1. A method for producing an electret filter in which fluorine-containing particles substantially free of metal and metal oxide are adhered to a carrier,
   The fluorine-containing particles are made of a fluorine-containing polymer obtained from a monomer component containing a fluorine-containing polycyclic compound, or a fluorine-containing olefin or a (meth) acrylate having a fluorine-containing side chain, and the fluorine-containing polymer and the fluorine The containing polycyclic compound does not generate a fluorine telomer having 8 or more carbon atoms and all hydrogens substituted by carbon by hydrolysis,
   The melting point or glass transition temperature of the fluorine-containing particles is 40 ° C. or higher,
   A method for producing an electret filter, comprising a step of attaching the fluorine-containing particles to the carrier using a liquid phase or a gas phase in which the fluorine-containing particles are dispersed.

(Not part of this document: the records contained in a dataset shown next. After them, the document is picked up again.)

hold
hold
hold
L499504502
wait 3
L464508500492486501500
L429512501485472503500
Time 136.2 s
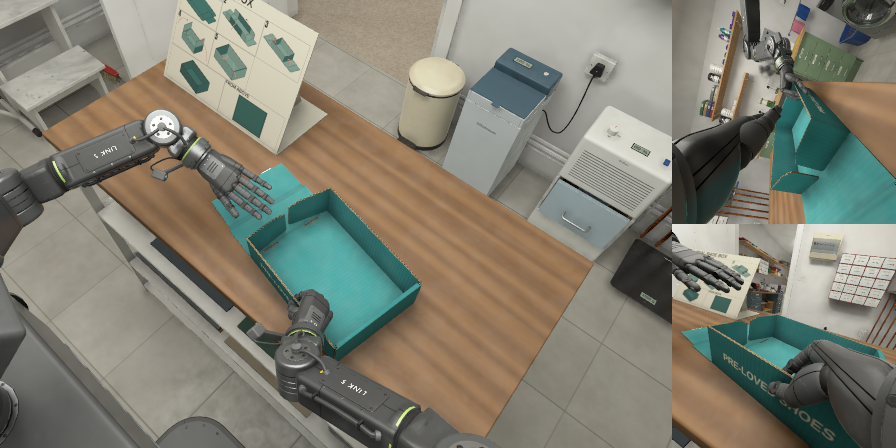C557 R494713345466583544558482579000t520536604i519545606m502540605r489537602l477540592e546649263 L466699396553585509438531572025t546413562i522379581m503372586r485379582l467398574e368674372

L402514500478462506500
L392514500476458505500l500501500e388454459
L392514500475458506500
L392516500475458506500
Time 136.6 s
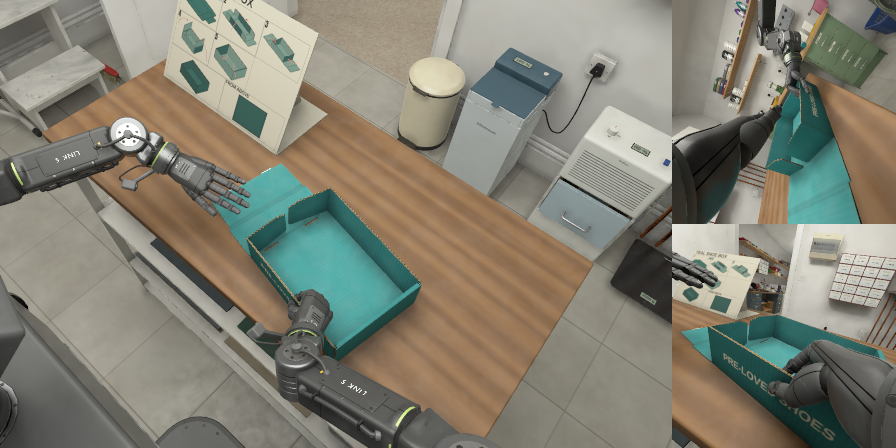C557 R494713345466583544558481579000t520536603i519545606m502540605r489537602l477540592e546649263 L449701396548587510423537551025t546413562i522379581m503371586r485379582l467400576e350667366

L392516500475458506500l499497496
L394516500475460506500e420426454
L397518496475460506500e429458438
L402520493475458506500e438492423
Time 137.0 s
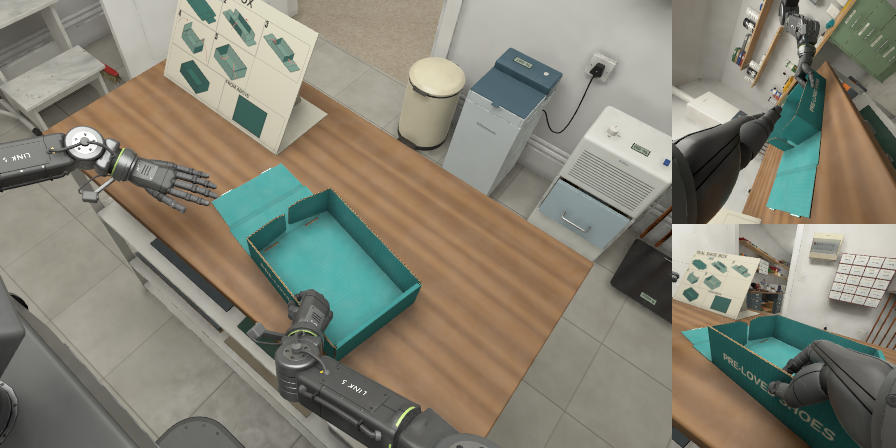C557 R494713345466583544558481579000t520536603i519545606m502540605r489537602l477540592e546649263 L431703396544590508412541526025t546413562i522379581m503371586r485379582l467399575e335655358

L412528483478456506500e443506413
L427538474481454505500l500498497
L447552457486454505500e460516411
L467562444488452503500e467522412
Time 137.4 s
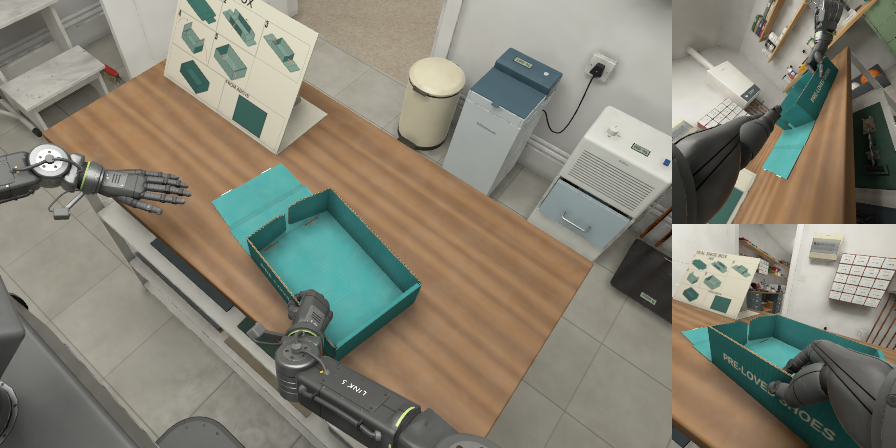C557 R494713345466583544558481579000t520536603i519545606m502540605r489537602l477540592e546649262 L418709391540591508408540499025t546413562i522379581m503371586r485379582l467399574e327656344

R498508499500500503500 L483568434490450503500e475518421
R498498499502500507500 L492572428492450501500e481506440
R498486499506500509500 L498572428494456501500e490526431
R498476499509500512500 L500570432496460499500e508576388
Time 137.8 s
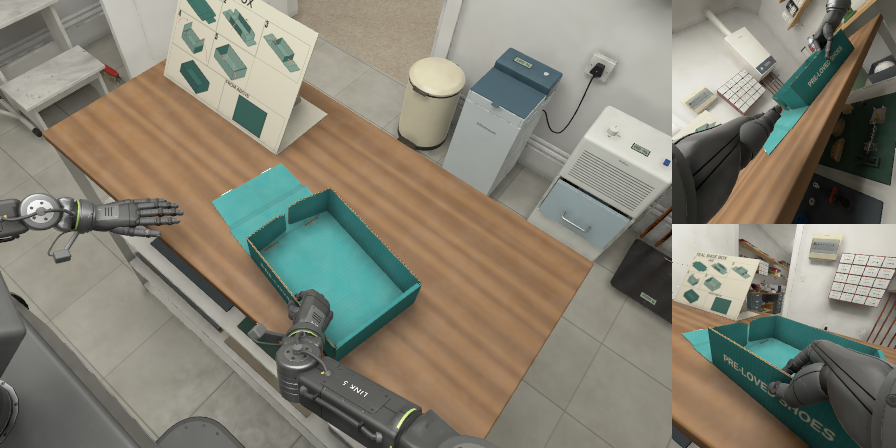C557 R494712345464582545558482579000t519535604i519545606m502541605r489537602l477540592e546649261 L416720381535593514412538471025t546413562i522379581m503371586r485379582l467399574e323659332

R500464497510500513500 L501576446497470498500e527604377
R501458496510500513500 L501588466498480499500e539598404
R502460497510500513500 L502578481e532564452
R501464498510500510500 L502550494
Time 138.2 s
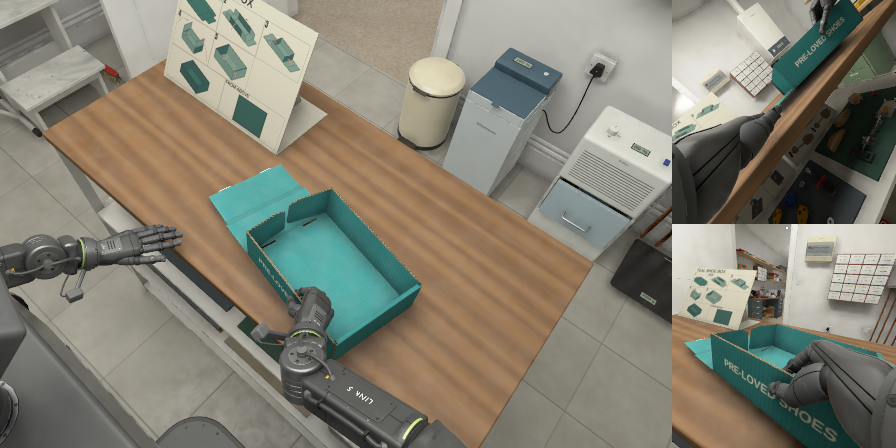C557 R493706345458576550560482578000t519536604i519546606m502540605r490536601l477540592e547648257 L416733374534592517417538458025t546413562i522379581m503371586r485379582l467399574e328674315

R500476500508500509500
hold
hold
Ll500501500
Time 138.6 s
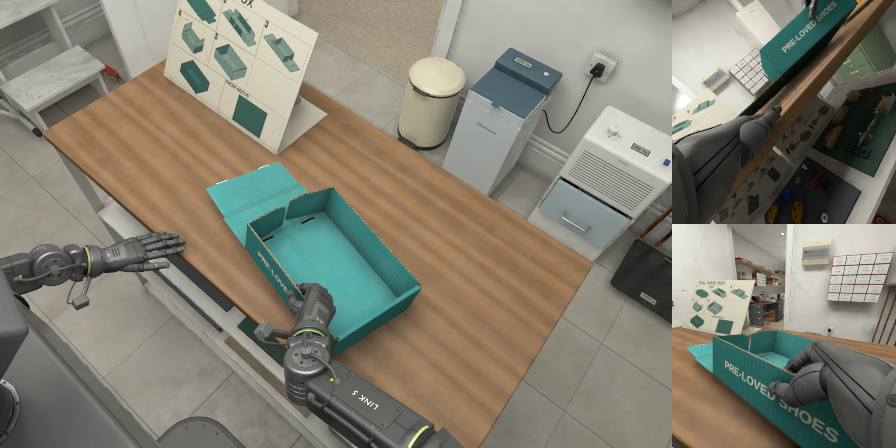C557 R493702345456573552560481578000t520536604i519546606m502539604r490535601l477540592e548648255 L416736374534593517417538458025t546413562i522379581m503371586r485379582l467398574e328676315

2. The method for producing an electret filter according to claim 1, wherein the particle diameter of the fluorine-containing particles is 1 nm or more and 500 nm or less.
3. The method for producing an electret filter according to claim 1 or 2, comprising a step of removing and / or inactivating the surfactant from the fluorine-containing particles.
4. The method for producing an electret filter according to any one of claims 1 to 3, comprising a step of producing the carrier by a melt blown method.
5. An electret filter manufactured by the manufacturing method according to any one of claims 1 to 4.